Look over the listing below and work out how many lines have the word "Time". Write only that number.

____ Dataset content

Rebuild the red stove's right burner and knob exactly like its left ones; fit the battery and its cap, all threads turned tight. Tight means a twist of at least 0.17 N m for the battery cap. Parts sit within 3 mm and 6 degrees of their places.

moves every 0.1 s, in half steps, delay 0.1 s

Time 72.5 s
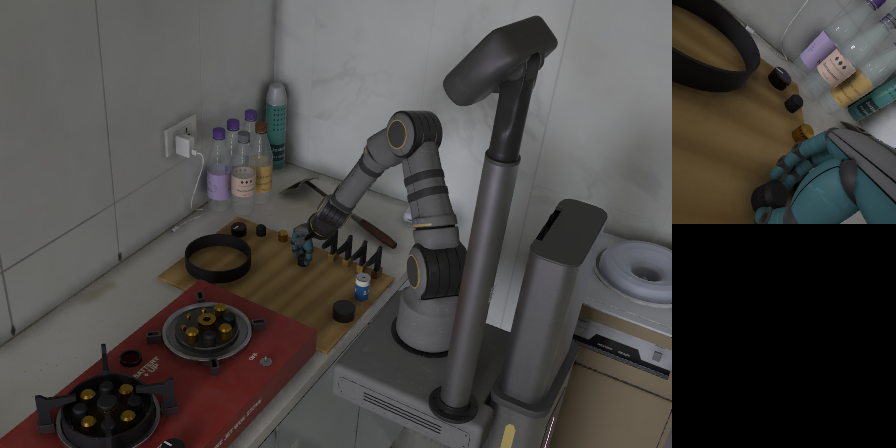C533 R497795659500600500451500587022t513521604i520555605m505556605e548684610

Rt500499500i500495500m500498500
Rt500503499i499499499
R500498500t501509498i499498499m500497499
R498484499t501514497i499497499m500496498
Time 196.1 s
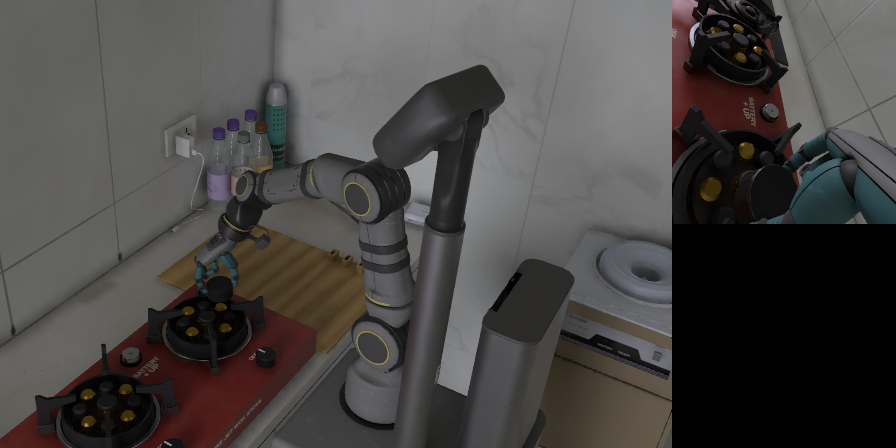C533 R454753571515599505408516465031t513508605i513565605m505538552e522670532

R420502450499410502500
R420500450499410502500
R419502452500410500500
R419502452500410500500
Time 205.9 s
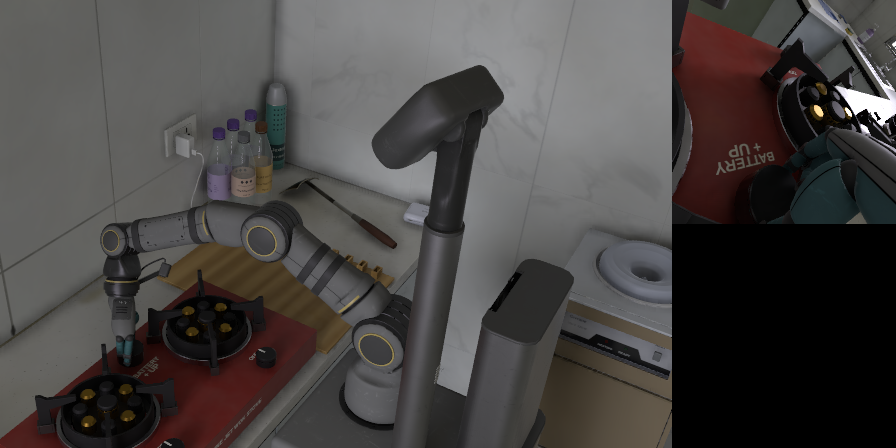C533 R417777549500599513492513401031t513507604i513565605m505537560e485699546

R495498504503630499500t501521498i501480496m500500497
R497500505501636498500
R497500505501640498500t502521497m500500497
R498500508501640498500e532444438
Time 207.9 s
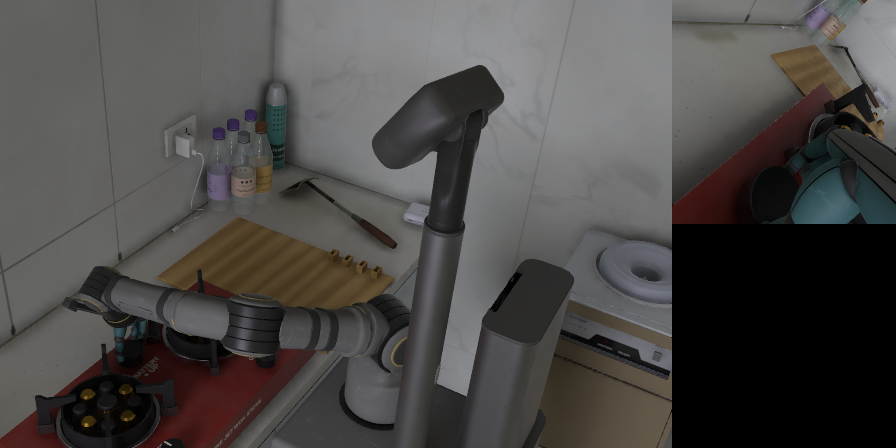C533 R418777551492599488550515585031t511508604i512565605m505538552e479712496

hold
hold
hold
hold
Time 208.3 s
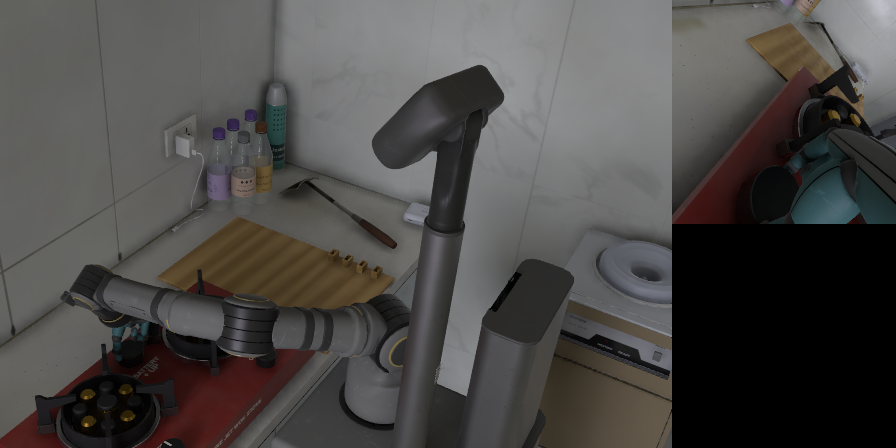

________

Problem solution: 5